2012年3月12日月曜日

高峰秀子「わたしの渡世日記」

新潮文庫の上・下2巻の「わたしの渡世日記」を読み終わりました。
凄い人生を生きたんだなあ・・・と読み終わってしばらくぼんやりとした感覚でした。
1924(大正13)年函館生まれの彼女がこれを書いたのは昭和50年のことで,そのときまでのことしか触れられていないわけですが,その後の彼女の生き方に触れることができるような文章を読みたいと思います。

一本のきっちりとした筋が通った人生を貫いた人だと思います。

スター女優だったから可能だったのでしょうが,谷崎潤一郎・梅原龍三郎など錚々たる人たちとの交流のエピソードも豊富で,黒澤明が助監督時代の恋愛など,興味の尽きない話題もたくさんで,珍しく?わりと一気読みに近い形で読み終わりました。

印象に残ったところを一つだけ。
敗戦直後,現在の東京宝塚劇場はアメリカ進駐軍専用の娯楽施設として接収され,「アーニー・  
パイル」と呼ばれていた。アーニー・パイルはアメリカ軍属の新聞記者で,沖縄に上陸し,彼我の大
激戦の最中に戦死した。どこのだれが東宝劇場を「アーニー・パイル」と命名したかは知らないけれ
ど,沖縄で死んだアーニー・パイルの話を日系のアメリカ人から聞いたとき,私はふっとアメリカ人
の中にある,優しさ,率直さをみたような気がした。日本には人の名前のついた劇場などひとつもな 
い。

ここを読んだとき,僕は彼女のものの見方・人の見方は絶対に信用できると思いました。
こういう感性を持った人が好きです。彼女のいうとおりだと思います。
一人一人の人間に向けた暖かい眼差しを持っているアメリカ人と,えてして,世間とかそういう個人を埋没させるものにむしろ気をつかってしまう日本人との違いを,彼女はこんなことからも見抜いたのだと思います。
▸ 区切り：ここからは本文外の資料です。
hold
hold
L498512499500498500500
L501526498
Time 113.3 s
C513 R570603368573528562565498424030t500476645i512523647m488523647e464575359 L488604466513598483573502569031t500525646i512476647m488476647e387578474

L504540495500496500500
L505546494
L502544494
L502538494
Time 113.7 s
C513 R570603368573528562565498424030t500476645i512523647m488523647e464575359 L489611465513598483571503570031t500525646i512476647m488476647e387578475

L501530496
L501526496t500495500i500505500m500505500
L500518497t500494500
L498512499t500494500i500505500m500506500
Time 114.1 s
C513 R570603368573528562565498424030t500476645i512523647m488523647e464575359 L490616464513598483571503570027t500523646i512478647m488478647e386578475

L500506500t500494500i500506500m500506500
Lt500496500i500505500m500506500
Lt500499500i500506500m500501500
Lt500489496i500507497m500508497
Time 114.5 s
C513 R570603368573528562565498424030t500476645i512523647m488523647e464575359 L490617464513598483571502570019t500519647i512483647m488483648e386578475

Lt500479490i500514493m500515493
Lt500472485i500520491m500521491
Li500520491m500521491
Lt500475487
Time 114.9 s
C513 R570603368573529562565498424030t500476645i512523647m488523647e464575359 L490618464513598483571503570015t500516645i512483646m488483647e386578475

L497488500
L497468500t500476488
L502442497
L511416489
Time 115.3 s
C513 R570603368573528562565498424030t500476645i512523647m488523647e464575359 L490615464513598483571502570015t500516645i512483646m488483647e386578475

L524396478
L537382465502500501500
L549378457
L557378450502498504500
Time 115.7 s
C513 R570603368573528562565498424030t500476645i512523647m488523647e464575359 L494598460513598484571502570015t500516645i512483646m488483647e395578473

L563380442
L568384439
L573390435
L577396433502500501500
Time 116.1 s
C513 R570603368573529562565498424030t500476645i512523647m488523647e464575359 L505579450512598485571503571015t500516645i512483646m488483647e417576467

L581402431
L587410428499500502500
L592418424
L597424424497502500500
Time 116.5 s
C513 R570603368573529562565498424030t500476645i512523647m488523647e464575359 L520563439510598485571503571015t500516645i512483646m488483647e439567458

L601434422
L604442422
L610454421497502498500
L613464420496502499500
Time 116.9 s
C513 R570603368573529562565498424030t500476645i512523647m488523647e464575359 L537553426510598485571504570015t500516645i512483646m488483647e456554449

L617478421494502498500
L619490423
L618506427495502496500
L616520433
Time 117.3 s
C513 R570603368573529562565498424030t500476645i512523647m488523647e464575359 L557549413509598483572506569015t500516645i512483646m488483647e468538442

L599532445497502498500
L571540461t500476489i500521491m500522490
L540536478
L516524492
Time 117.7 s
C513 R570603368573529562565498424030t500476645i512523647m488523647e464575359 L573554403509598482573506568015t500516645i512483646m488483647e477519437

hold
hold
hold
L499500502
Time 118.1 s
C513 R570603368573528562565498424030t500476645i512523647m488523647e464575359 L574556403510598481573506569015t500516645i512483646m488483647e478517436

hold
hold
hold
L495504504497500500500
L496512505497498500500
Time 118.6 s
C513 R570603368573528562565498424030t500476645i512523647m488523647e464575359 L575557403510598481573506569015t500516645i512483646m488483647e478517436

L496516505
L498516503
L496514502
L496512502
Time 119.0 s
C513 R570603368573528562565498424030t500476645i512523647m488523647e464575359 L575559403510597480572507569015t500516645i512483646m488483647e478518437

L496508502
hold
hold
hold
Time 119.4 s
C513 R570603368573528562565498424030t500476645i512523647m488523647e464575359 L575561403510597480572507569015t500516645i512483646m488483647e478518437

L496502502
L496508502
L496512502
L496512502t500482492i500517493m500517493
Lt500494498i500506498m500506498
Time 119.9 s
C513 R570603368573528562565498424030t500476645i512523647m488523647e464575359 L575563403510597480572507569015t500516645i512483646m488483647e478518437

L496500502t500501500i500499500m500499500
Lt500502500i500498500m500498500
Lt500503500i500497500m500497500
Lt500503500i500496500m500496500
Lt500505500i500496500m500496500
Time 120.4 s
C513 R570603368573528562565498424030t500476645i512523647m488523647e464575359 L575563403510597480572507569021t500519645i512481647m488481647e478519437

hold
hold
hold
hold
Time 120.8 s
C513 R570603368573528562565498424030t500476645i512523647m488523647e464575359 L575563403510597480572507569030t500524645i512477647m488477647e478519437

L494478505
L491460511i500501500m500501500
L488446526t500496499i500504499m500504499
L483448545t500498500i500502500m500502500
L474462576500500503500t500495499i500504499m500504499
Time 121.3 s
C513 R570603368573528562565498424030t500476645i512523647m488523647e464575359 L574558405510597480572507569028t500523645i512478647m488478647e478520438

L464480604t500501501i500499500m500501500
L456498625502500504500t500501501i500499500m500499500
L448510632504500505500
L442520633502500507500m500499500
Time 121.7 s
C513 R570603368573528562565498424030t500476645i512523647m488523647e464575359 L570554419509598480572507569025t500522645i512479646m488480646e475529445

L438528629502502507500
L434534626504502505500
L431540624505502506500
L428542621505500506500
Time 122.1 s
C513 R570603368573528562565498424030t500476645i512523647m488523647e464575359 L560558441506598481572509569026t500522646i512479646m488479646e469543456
彼女の唯一の小津安二郎監督作品「宗方姉妹」を小津安二郎監督全集で探したけどないので,おかしいなと思っていたら,この映画は小津監督の殆どの作品を撮った松竹ではなく,新東宝で撮影したものなので入っていないのでした。アマゾンで購入しました。

生前にもっと彼女のことに関心を持っていたかったと思っています。